June 25, 2013

Five Tips for Reading Aloud to Young Children

Moms and kids create their own books together at a literacy workshop.

A project I am particularly proud to be part of is the Beyond Our Gates Reading by Third initiative, coordinated by University of the Pacific, with support from dozens of local individuals and organizations.

Research shows that the ability to read proficiently by the end of third grade is an important predictor of a child's educational success - kids who aren't strong readers by the time they leave third grade tend to fall behind, and many of them don't catch up. Unfortunately, fewer than half of third graders in our community are reading at grade level.

But we can turn things around.

One of the easiest - and, it must be said, most fun - ways to nurture strong readers is to read aloud to young children every day. Reading aloud help kids build vocabulary, make the connection between letters and words, and, perhaps most importantly, develop a strong bond with the adults in their lives.
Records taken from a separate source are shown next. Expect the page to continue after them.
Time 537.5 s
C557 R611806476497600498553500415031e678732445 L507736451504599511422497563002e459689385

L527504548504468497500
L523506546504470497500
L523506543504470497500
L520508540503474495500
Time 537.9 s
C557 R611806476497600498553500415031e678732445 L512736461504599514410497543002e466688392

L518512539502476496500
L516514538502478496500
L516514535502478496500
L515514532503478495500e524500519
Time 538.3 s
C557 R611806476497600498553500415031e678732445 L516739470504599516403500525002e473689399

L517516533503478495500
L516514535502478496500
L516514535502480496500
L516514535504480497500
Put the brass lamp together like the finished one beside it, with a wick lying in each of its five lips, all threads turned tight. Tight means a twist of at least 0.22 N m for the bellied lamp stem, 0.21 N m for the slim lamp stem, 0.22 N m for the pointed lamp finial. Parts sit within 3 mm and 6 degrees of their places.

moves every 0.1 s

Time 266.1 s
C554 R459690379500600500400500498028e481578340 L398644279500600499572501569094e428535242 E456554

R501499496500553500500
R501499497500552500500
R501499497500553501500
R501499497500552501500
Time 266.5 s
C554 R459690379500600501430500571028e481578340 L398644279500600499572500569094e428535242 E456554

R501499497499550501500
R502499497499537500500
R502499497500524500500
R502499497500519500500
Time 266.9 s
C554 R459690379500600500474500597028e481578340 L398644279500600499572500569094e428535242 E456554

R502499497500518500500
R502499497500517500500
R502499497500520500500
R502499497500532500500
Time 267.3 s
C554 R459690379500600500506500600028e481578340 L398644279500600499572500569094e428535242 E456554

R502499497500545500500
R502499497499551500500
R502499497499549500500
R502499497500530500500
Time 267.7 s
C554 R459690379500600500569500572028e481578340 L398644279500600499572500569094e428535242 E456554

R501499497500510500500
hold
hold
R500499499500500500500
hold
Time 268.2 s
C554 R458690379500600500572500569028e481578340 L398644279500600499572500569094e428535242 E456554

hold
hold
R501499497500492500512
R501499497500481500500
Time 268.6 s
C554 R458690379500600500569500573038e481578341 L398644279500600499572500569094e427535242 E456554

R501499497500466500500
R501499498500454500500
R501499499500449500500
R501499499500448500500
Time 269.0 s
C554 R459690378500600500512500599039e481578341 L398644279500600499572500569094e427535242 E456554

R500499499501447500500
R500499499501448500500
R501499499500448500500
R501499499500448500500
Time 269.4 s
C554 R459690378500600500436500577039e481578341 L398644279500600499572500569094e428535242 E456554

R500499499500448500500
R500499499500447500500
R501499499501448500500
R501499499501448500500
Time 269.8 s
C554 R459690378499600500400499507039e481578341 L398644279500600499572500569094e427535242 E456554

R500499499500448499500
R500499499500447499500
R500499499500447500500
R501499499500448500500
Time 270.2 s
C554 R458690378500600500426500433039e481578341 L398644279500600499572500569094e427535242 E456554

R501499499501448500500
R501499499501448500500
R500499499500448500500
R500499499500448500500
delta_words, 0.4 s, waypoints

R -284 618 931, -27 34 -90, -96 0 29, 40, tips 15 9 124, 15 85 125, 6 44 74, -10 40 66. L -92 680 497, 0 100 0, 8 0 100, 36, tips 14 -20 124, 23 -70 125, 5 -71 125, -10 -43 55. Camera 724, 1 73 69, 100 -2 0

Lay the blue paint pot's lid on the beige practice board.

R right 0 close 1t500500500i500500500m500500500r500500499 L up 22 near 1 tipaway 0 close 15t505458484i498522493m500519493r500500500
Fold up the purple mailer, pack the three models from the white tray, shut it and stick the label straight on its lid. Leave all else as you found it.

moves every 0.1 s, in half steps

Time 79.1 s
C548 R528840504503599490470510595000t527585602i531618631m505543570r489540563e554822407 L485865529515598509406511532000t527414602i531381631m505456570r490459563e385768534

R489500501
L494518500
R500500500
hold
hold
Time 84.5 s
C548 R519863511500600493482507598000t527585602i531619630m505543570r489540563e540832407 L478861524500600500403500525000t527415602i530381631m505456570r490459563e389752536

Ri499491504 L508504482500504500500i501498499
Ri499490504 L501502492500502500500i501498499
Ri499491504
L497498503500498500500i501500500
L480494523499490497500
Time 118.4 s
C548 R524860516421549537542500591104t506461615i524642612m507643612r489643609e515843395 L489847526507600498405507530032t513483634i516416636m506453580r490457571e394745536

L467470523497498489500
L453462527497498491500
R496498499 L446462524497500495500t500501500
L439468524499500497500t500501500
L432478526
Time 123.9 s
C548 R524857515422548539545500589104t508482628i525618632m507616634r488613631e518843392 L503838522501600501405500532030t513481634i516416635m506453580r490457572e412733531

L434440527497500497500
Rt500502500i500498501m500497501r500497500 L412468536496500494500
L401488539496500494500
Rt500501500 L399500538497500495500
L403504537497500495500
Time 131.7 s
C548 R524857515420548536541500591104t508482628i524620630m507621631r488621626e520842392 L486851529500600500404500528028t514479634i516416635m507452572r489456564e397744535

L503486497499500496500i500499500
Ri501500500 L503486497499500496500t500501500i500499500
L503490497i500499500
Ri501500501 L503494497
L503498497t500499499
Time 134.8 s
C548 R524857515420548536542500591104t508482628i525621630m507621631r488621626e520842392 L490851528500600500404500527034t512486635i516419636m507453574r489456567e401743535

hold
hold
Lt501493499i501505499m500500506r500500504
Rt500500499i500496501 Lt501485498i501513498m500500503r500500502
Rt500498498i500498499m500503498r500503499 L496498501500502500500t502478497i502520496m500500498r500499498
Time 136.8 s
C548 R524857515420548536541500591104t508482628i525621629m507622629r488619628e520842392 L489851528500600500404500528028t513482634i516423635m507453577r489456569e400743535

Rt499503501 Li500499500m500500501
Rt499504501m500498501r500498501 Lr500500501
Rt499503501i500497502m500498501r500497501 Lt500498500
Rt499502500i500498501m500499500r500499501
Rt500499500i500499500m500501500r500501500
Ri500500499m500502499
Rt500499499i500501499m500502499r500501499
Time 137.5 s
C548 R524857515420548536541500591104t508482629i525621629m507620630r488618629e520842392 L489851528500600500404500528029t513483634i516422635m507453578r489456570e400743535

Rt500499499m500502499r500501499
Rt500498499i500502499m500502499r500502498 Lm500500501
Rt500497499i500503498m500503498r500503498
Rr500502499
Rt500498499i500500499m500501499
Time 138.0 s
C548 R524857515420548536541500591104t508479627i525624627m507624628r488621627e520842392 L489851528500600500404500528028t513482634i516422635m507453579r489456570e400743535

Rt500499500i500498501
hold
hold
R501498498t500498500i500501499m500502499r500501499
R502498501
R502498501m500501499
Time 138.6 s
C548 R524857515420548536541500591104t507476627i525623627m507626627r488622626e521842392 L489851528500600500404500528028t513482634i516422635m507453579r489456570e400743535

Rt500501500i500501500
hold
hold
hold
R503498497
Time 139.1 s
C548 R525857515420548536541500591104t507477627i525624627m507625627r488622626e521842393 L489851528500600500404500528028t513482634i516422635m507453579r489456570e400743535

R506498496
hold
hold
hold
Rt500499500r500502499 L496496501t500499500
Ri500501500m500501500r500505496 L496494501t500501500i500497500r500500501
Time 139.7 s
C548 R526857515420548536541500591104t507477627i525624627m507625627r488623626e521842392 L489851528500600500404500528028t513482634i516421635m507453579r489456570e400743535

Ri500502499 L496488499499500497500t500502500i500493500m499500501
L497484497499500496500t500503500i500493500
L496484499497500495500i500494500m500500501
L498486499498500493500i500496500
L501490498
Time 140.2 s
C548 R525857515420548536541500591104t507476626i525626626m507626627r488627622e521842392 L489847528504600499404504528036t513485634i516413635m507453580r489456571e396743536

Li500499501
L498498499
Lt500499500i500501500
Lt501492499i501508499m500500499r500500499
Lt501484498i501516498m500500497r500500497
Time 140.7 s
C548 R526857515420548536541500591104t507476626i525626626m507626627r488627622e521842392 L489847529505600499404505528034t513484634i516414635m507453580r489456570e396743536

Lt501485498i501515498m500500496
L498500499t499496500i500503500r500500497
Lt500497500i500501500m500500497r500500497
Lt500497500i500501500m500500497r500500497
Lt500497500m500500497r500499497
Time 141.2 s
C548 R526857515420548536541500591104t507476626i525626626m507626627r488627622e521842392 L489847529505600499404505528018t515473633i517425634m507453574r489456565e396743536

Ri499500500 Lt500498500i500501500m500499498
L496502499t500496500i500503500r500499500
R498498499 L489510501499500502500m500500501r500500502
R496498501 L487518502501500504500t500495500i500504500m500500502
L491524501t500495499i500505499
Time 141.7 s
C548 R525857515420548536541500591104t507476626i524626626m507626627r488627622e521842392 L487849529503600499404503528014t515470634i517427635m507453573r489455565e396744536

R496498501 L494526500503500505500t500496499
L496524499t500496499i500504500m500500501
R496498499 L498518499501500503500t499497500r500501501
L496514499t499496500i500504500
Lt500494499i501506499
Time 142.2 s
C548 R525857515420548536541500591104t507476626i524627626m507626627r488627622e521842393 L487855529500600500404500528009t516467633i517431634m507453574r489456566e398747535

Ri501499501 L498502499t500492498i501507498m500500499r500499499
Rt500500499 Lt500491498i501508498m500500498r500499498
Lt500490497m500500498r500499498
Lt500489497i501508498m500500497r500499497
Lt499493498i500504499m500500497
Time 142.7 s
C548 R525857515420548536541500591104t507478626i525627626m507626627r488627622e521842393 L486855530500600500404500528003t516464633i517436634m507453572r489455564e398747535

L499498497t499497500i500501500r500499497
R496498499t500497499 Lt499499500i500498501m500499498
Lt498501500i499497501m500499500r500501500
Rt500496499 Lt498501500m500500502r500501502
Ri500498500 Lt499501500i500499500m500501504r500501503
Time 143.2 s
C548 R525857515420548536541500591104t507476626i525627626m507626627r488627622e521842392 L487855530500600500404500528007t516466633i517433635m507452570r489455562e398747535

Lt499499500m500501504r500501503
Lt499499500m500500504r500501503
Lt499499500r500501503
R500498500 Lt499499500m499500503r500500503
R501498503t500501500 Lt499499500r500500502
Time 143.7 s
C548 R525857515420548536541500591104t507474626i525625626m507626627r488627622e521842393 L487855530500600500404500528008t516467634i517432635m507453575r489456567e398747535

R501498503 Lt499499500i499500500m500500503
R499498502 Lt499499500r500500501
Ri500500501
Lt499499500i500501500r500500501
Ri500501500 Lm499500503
For a lot of us, reading aloud feels easy and natural. But, many times, it can seem a little awkward, especially when your child is too young to sit still through a whole story, or even to really understand the words.

To help show parents how and why to read aloud to young children, we launched a series of summer literacy workshops. The project kicked off last week, and in celebration, I thought I'd share five simple tips for reading aloud with little ones (Tips compiled by First 5 San Joaquin):

  1. Point to each word as you read so your child makes the connection between words and letters.
  2. Read your child's favorite books over and over again.
  3. Choose stories with rhyming words and lines that repeat.
  4. Discuss new words. For example, "This big house is called a 'palace.' Who do you think lives in a palace?"
  5. Stop and ask about the pictures and what is happening in the story.